The presented technique could be expanded upon by assessing the response of the systems to movements at different frequencies. While the current technique allows the effect of motion prediction to be characterized during simple movements, it is unclear how fast participants would have to move for the motion prediction to perform badly, for example when making changes of direction in a manual tracking task. This could be assessed by linearly actuating the controller at known frequencies, and assessing the gain and latency response of the system (e.g., Adelstein et al., 1996). Knowing the system’s response across a frequency range, and comparing that to the frequencies with which people can move their arms, would fully provide further insight into the types of movements that can be reliably measured using current VR systems.

In addition, the precision of our latency estimates could be further improved.
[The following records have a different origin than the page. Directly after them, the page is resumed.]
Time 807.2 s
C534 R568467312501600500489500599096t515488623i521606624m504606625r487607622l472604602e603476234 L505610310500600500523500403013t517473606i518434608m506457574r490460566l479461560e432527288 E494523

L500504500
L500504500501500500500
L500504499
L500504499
The camera we used has a high frame rate for a commercial smartphone, but one could employ a dedicated high-speed camera that records at 1000 FPS or greater, which would reduce the uncertainty around observations. Higher precision estimates of latencies may also be possible by filtering the data (with a suitably high cut-off frequency, see Schreven et al. (2015)) and using an interpolation algorithm (Brenner & Smeets, 2019), but care needs to be taken as poorly tuned parameters for either process may detrimentally adjust the data, potentially missing important features like the jump in the virtual controller position shown in Fig. 5a around motion onset.

Conclusions

We have created a novel technique to measure the motion-to-photon latency of controller movements. We tested the technique using four popular VR HMDs – the HTC Vive, Oculus Rift, Oculus Rift S, and Valve Index. Measurements of latency were made at the start of the movement, where all latencies were between 21 and 42 ms on average, and at the middle of the movement, where all latencies were 2–13 ms on average. Measurements of latency through the whole movement showed the motion-prediction algorithms reduce this latency within the first 25–58 ms of the movement. There are likely to be a number of experimental tasks and research questions where these latencies (and the variability thereof) are not problematic. Conversely, there will be tasks that are adversely affected by these temporal delays and the fact that the latencies vary throughout the movement. It is therefore incumbent on researchers to determine the latencies associated with the equipment they are using, report these latencies, and ensure that conclusions drawn from their experimental results are not undermined by this potentially confounding variable. The technique we report within this manuscript (and the associated software that we have made freely available) will enable researchers to make these measurements. In turn, this should enable the potential of VR systems in research to be realized.